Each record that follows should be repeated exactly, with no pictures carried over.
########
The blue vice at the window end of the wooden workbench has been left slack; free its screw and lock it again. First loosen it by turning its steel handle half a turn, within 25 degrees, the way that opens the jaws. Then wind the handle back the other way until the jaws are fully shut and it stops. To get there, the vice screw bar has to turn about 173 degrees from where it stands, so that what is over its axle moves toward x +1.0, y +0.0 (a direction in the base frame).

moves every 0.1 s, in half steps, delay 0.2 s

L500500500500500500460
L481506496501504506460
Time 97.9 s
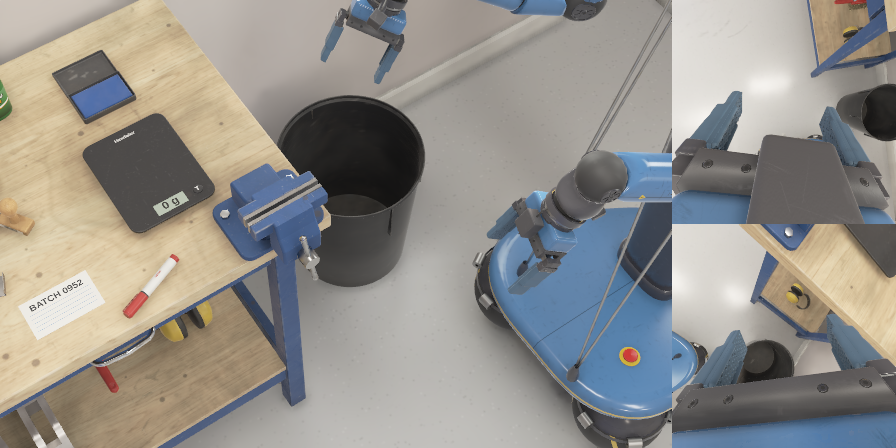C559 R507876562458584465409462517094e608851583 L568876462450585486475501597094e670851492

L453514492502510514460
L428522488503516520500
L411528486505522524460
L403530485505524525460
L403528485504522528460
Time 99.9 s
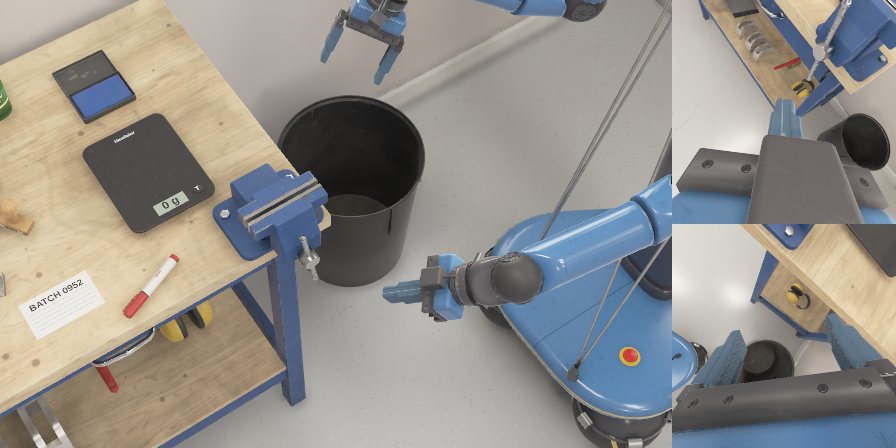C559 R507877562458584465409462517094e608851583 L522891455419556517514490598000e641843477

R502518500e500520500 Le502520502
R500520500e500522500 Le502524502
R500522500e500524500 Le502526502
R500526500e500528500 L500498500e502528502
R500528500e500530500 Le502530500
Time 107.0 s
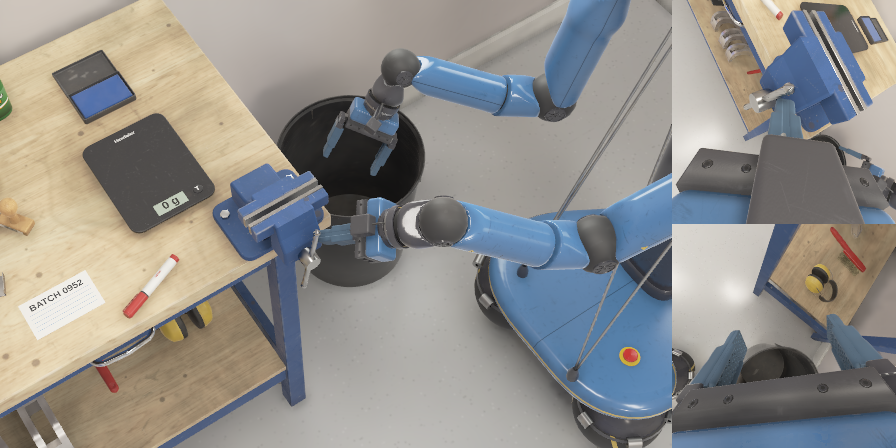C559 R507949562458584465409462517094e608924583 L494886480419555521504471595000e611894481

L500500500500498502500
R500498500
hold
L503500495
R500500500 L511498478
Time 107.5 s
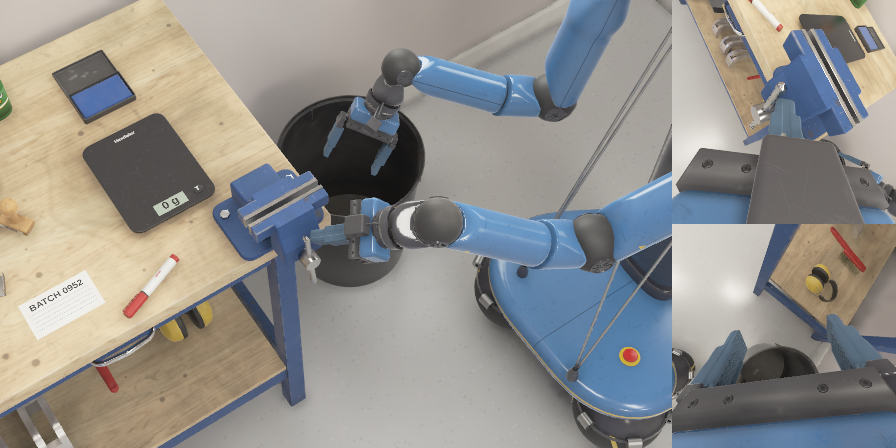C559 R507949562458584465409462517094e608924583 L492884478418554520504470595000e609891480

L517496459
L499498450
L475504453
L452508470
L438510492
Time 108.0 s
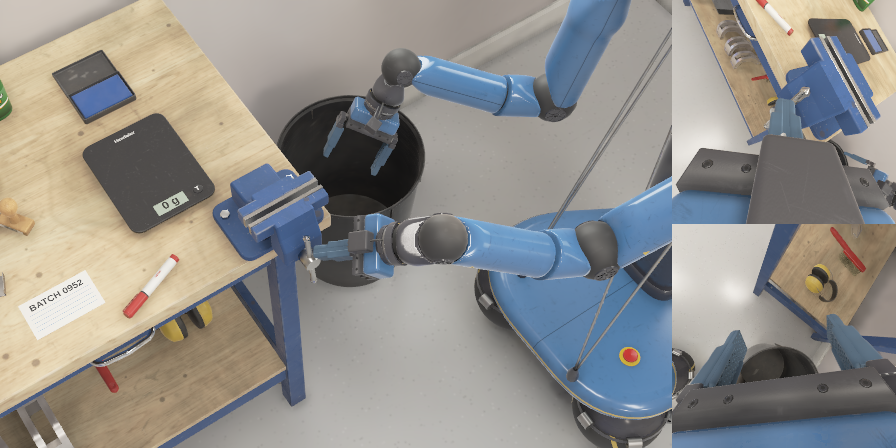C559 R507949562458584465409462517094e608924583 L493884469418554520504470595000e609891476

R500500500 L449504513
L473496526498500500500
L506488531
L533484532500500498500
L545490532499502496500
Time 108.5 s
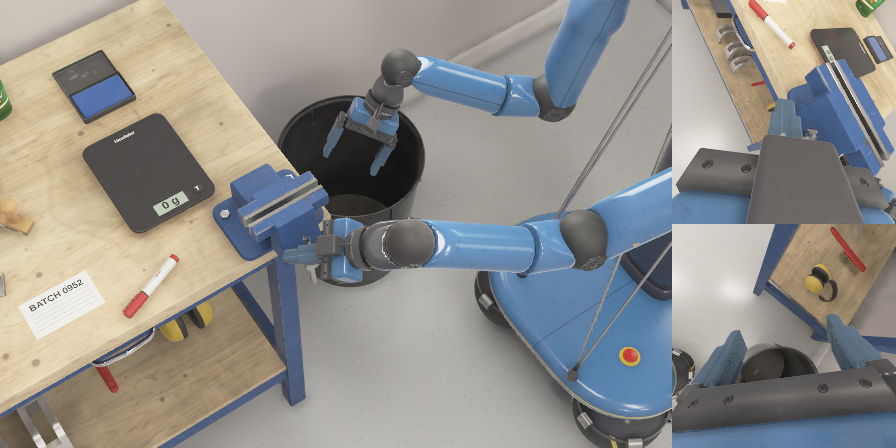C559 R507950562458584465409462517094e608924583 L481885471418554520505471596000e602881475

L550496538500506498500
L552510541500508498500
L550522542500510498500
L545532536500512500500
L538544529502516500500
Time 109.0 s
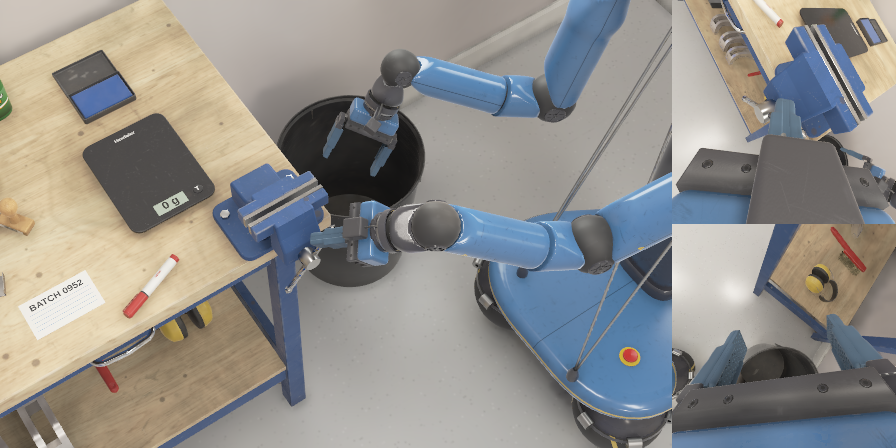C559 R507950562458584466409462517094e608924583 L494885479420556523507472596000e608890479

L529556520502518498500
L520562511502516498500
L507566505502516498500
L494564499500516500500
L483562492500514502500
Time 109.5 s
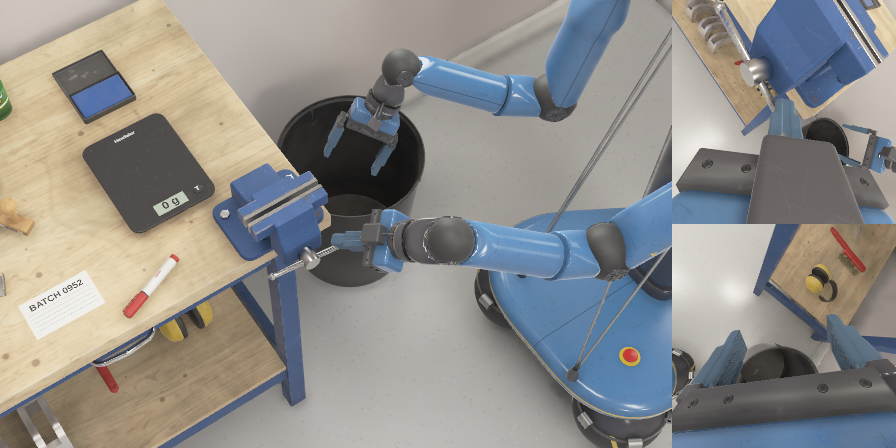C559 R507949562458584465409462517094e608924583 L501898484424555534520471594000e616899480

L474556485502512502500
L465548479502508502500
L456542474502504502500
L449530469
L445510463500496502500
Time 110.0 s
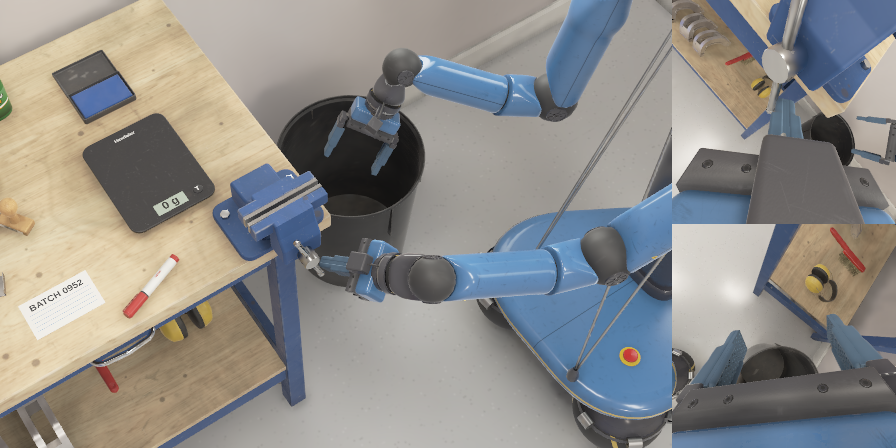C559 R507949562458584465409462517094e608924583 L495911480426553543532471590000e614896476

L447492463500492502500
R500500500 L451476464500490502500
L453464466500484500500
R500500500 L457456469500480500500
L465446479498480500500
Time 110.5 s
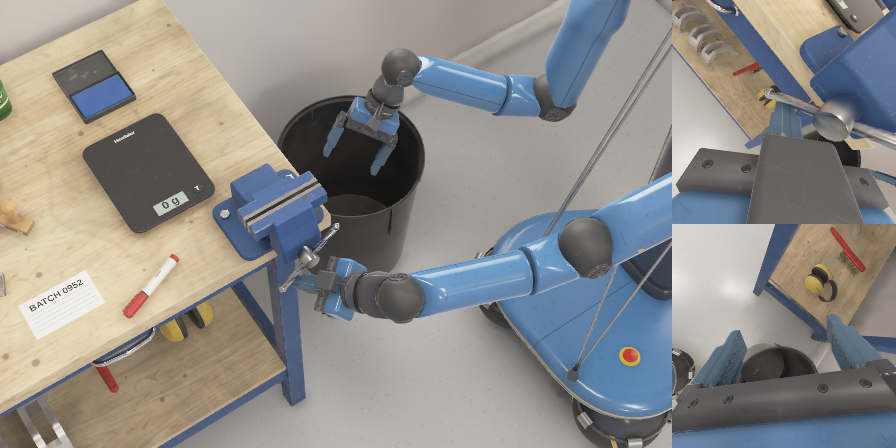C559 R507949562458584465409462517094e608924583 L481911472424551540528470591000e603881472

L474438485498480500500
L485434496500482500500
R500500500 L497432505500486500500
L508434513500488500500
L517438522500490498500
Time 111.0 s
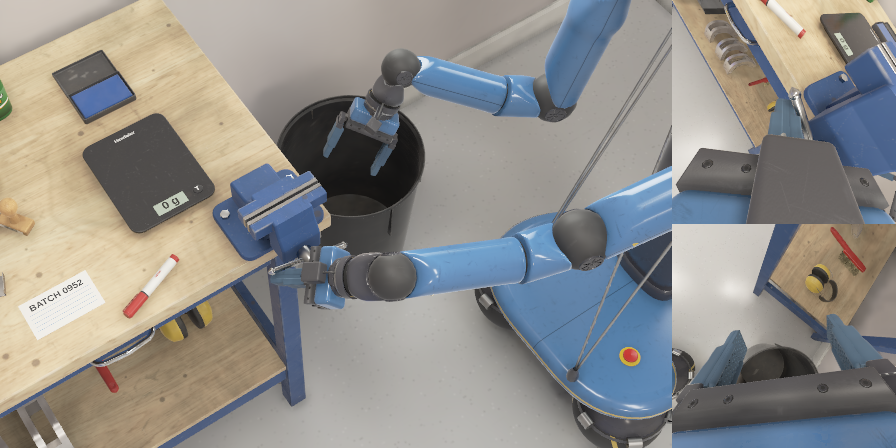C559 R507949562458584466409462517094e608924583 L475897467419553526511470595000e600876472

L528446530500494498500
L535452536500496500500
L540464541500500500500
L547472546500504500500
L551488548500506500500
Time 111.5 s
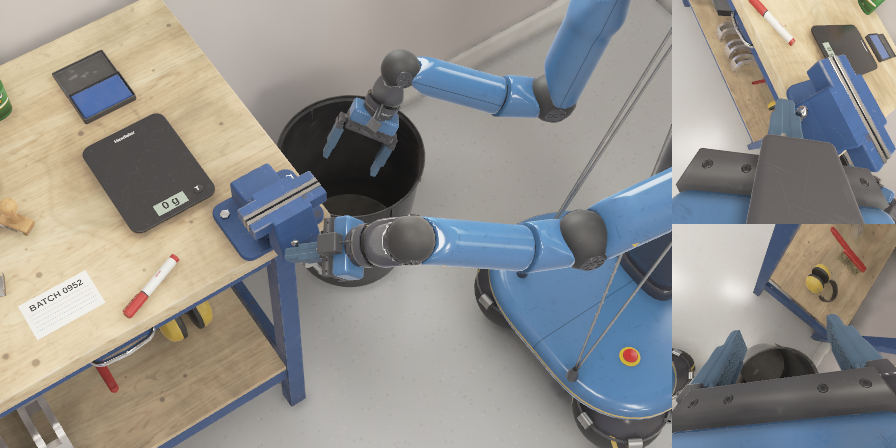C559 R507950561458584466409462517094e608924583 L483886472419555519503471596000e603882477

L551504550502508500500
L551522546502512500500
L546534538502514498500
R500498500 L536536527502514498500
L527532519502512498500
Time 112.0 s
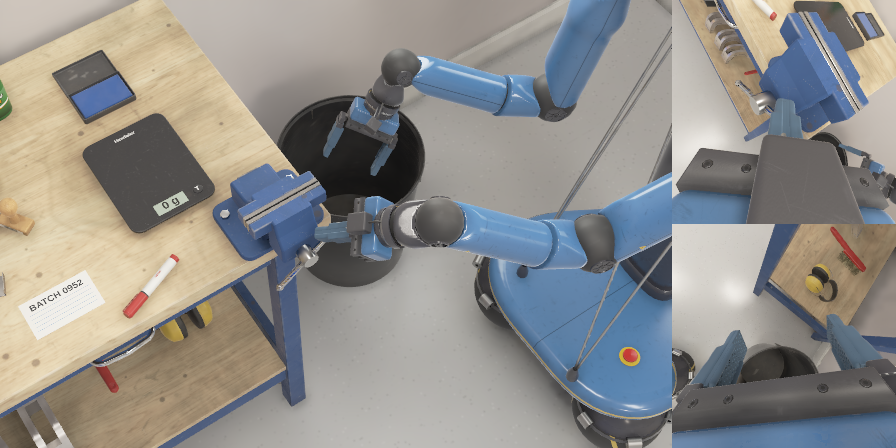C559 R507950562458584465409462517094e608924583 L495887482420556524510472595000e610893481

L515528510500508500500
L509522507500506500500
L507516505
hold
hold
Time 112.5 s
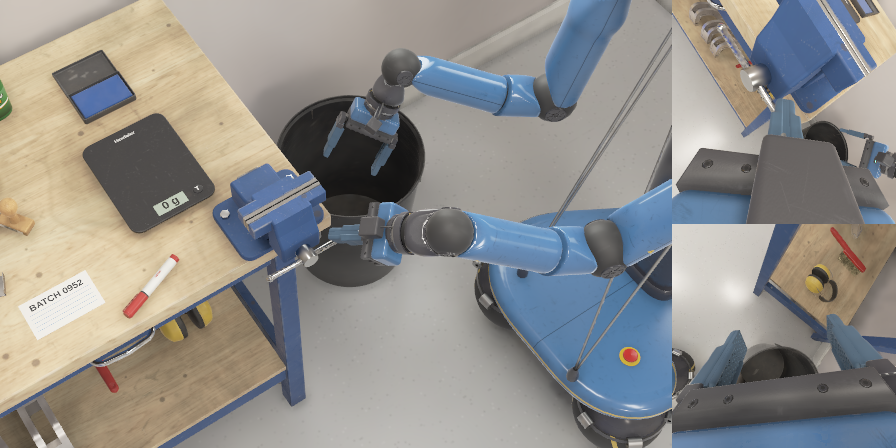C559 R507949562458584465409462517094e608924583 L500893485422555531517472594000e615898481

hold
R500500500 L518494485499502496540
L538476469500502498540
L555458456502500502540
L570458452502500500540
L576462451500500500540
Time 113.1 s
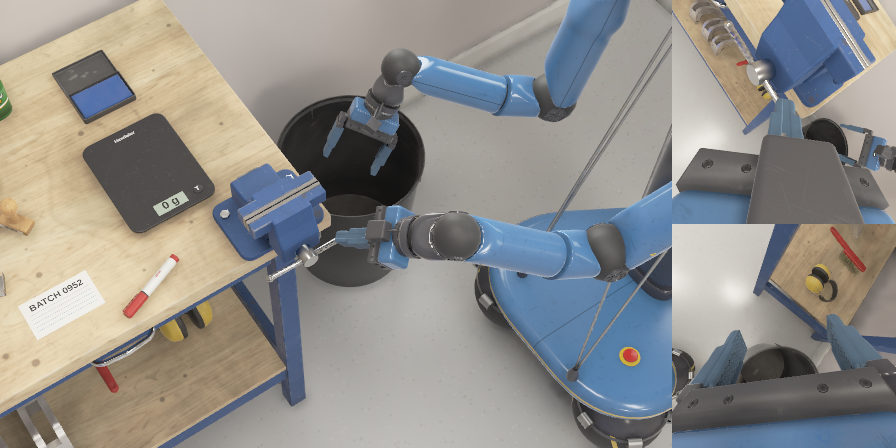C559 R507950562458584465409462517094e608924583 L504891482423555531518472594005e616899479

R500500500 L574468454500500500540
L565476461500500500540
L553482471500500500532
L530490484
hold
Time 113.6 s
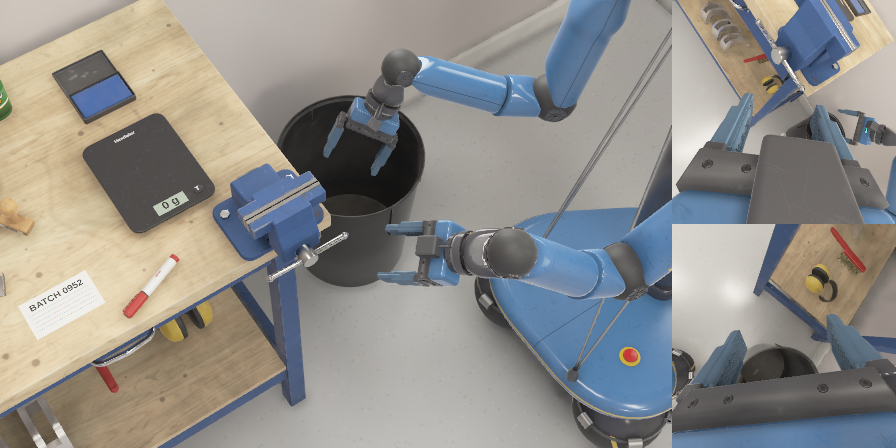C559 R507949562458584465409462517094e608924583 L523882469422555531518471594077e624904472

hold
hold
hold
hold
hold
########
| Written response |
The blue vice at the window end of the wooden workbench has been left slack; free its screw and lock it again. First loosen it by turning its steel handle half a turn, within 25 degrees, the way that opens the jaws. Then wind the handle back the other way until the jaws are fully shut and it stops. To get there, the vice screw bar has to turn about 173 degrees from where it stands, so that what is over its axle moves toward x +1.0, y +0.0 (a direction in the base frame).

moves every 0.1 s, in half steps, delay 0.2 s

L500500500500500500460
L481506496501504506460
Time 97.9 s
C559 R507876562458584465409462517094e608851583 L568876462450585486475501597094e670851492

L453514492502510514460
L428522488503516520500
L411528486505522524460
L403530485505524525460
L403528485504522528460
Time 99.9 s
C559 R507877562458584465409462517094e608851583 L522891455419556517514490598000e641843477

R502518500e500520500 Le502520502
R500520500e500522500 Le502524502
R500522500e500524500 Le502526502
R500526500e500528500 L500498500e502528502
R500528500e500530500 Le502530500
Time 107.0 s
C559 R507949562458584465409462517094e608924583 L494886480419555521504471595000e611894481

L500500500500498502500
R500498500
hold
L503500495
R500500500 L511498478
Time 107.5 s
C559 R507949562458584465409462517094e608924583 L492884478418554520504470595000e609891480

L517496459
L499498450
L475504453
L452508470
L438510492
Time 108.0 s
C559 R507949562458584465409462517094e608924583 L493884469418554520504470595000e609891476

R500500500 L449504513
L473496526498500500500
L506488531
L533484532500500498500
L545490532499502496500
Time 108.5 s
C559 R507950562458584465409462517094e608924583 L481885471418554520505471596000e602881475

L550496538500506498500
L552510541500508498500
L550522542500510498500
L545532536500512500500
L538544529502516500500
Time 109.0 s
C559 R507950562458584466409462517094e608924583 L494885479420556523507472596000e608890479

L529556520502518498500
L520562511502516498500
L507566505502516498500
L494564499500516500500
L483562492500514502500
Time 109.5 s
C559 R507949562458584465409462517094e608924583 L501898484424555534520471594000e616899480

L474556485502512502500
L465548479502508502500
L456542474502504502500
L449530469
L445510463500496502500
Time 110.0 s
C559 R507949562458584465409462517094e608924583 L495911480426553543532471590000e614896476

L447492463500492502500
R500500500 L451476464500490502500
L453464466500484500500
R500500500 L457456469500480500500
L465446479498480500500
Time 110.5 s
C559 R507949562458584465409462517094e608924583 L481911472424551540528470591000e603881472

L474438485498480500500
L485434496500482500500
R500500500 L497432505500486500500
L508434513500488500500
L517438522500490498500
Time 111.0 s
C559 R507949562458584466409462517094e608924583 L475897467419553526511470595000e600876472

L528446530500494498500
L535452536500496500500
L540464541500500500500
L547472546500504500500
L551488548500506500500
Time 111.5 s
C559 R507950561458584466409462517094e608924583 L483886472419555519503471596000e603882477

L551504550502508500500
L551522546502512500500
L546534538502514498500
R500498500 L536536527502514498500
L527532519502512498500
Time 112.0 s
C559 R507950562458584465409462517094e608924583 L495887482420556524510472595000e610893481

L515528510500508500500
L509522507500506500500
L507516505
hold
hold
Time 112.5 s
C559 R507949562458584465409462517094e608924583 L500893485422555531517472594000e615898481

hold
R500500500 L518494485499502496540
L538476469500502498540
L555458456502500502540
L570458452502500500540
L576462451500500500540
Time 113.1 s
C559 R507950562458584465409462517094e608924583 L504891482423555531518472594005e616899479

R500500500 L574468454500500500540
L565476461500500500540
L553482471500500500532
L530490484
hold
Time 113.6 s
C559 R507949562458584465409462517094e608924583 L523882469422555531518471594077e624904472

hold
hold
hold
hold
hold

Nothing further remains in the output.